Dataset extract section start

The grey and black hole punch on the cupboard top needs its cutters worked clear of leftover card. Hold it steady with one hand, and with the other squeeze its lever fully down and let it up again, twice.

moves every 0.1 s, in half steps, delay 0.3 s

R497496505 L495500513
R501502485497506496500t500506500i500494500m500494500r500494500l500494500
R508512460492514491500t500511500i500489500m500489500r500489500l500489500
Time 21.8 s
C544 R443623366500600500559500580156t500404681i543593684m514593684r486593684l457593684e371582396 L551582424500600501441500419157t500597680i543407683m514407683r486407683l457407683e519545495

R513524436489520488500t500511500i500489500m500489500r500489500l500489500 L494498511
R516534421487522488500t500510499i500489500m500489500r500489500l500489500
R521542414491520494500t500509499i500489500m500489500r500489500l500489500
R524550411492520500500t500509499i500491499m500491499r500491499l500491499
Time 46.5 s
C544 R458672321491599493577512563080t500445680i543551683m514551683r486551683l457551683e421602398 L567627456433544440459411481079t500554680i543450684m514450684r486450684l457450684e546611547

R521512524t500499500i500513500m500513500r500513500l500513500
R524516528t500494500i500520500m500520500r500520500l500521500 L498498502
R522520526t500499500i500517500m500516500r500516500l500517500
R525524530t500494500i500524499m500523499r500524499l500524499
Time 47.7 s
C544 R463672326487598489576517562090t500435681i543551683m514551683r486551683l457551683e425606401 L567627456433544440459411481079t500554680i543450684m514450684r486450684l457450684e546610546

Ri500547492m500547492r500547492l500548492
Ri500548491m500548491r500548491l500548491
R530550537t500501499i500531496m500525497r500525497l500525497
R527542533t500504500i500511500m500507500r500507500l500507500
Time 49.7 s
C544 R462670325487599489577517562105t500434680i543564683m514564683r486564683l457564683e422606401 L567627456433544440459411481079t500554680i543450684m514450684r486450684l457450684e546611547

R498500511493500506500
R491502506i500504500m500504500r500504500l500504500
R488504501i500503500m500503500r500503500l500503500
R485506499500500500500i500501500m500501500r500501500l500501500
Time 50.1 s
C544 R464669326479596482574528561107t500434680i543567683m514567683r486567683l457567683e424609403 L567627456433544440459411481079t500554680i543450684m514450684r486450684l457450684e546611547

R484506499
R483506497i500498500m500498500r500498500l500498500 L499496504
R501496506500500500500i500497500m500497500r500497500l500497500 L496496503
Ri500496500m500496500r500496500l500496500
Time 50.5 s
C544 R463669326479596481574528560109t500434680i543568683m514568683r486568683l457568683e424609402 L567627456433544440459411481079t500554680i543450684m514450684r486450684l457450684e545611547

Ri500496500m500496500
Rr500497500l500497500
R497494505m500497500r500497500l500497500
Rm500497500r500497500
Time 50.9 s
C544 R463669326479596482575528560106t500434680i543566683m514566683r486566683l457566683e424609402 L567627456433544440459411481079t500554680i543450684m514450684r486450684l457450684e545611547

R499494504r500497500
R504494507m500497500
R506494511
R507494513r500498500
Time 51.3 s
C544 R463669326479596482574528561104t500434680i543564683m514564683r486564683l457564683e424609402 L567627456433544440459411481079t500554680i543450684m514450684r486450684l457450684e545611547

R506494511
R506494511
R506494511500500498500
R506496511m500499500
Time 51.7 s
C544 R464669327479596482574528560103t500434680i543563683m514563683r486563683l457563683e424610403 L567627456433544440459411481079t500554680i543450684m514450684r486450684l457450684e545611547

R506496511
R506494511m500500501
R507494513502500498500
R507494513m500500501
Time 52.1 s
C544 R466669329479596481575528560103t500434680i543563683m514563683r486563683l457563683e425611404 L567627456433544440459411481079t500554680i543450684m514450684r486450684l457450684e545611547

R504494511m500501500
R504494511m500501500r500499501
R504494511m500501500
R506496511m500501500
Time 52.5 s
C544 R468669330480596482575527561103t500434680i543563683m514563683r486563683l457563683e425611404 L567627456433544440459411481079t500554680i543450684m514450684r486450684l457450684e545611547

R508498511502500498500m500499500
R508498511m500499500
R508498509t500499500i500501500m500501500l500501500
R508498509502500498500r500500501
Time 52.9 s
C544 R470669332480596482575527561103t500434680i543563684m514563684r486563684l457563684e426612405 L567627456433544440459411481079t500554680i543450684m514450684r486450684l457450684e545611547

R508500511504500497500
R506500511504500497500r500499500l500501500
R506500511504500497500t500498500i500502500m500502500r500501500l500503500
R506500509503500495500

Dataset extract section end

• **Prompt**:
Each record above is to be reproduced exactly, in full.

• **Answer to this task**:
The grey and black hole punch on the cupboard top needs its cutters worked clear of leftover card. Hold it steady with one hand, and with the other squeeze its lever fully down and let it up again, twice.

moves every 0.1 s, in half steps, delay 0.3 s

R497496505 L495500513
R501502485497506496500t500506500i500494500m500494500r500494500l500494500
R508512460492514491500t500511500i500489500m500489500r500489500l500489500
Time 21.8 s
C544 R443623366500600500559500580156t500404681i543593684m514593684r486593684l457593684e371582396 L551582424500600501441500419157t500597680i543407683m514407683r486407683l457407683e519545495

R513524436489520488500t500511500i500489500m500489500r500489500l500489500 L494498511
R516534421487522488500t500510499i500489500m500489500r500489500l500489500
R521542414491520494500t500509499i500489500m500489500r500489500l500489500
R524550411492520500500t500509499i500491499m500491499r500491499l500491499
Time 46.5 s
C544 R458672321491599493577512563080t500445680i543551683m514551683r486551683l457551683e421602398 L567627456433544440459411481079t500554680i543450684m514450684r486450684l457450684e546611547

R521512524t500499500i500513500m500513500r500513500l500513500
R524516528t500494500i500520500m500520500r500520500l500521500 L498498502
R522520526t500499500i500517500m500516500r500516500l500517500
R525524530t500494500i500524499m500523499r500524499l500524499
Time 47.7 s
C544 R463672326487598489576517562090t500435681i543551683m514551683r486551683l457551683e425606401 L567627456433544440459411481079t500554680i543450684m514450684r486450684l457450684e546610546

Ri500547492m500547492r500547492l500548492
Ri500548491m500548491r500548491l500548491
R530550537t500501499i500531496m500525497r500525497l500525497
R527542533t500504500i500511500m500507500r500507500l500507500
Time 49.7 s
C544 R462670325487599489577517562105t500434680i543564683m514564683r486564683l457564683e422606401 L567627456433544440459411481079t500554680i543450684m514450684r486450684l457450684e546611547

R498500511493500506500
R491502506i500504500m500504500r500504500l500504500
R488504501i500503500m500503500r500503500l500503500
R485506499500500500500i500501500m500501500r500501500l500501500
Time 50.1 s
C544 R464669326479596482574528561107t500434680i543567683m514567683r486567683l457567683e424609403 L567627456433544440459411481079t500554680i543450684m514450684r486450684l457450684e546611547

R484506499
R483506497i500498500m500498500r500498500l500498500 L499496504
R501496506500500500500i500497500m500497500r500497500l500497500 L496496503
Ri500496500m500496500r500496500l500496500
Time 50.5 s
C544 R463669326479596481574528560109t500434680i543568683m514568683r486568683l457568683e424609402 L567627456433544440459411481079t500554680i543450684m514450684r486450684l457450684e545611547

Ri500496500m500496500
Rr500497500l500497500
R497494505m500497500r500497500l500497500
Rm500497500r500497500
Time 50.9 s
C544 R463669326479596482575528560106t500434680i543566683m514566683r486566683l457566683e424609402 L567627456433544440459411481079t500554680i543450684m514450684r486450684l457450684e545611547

R499494504r500497500
R504494507m500497500
R506494511
R507494513r500498500
Time 51.3 s
C544 R463669326479596482574528561104t500434680i543564683m514564683r486564683l457564683e424609402 L567627456433544440459411481079t500554680i543450684m514450684r486450684l457450684e545611547

R506494511
R506494511
R506494511500500498500
R506496511m500499500
Time 51.7 s
C544 R464669327479596482574528560103t500434680i543563683m514563683r486563683l457563683e424610403 L567627456433544440459411481079t500554680i543450684m514450684r486450684l457450684e545611547

R506496511
R506494511m500500501
R507494513502500498500
R507494513m500500501
Time 52.1 s
C544 R466669329479596481575528560103t500434680i543563683m514563683r486563683l457563683e425611404 L567627456433544440459411481079t500554680i543450684m514450684r486450684l457450684e545611547

R504494511m500501500
R504494511m500501500r500499501
R504494511m500501500
R506496511m500501500
Time 52.5 s
C544 R468669330480596482575527561103t500434680i543563683m514563683r486563683l457563683e425611404 L567627456433544440459411481079t500554680i543450684m514450684r486450684l457450684e545611547

R508498511502500498500m500499500
R508498511m500499500
R508498509t500499500i500501500m500501500l500501500
R508498509502500498500r500500501
Time 52.9 s
C544 R470669332480596482575527561103t500434680i543563684m514563684r486563684l457563684e426612405 L567627456433544440459411481079t500554680i543450684m514450684r486450684l457450684e545611547

R508500511504500497500
R506500511504500497500r500499500l500501500
R506500511504500497500t500498500i500502500m500502500r500501500l500503500
R506500509503500495500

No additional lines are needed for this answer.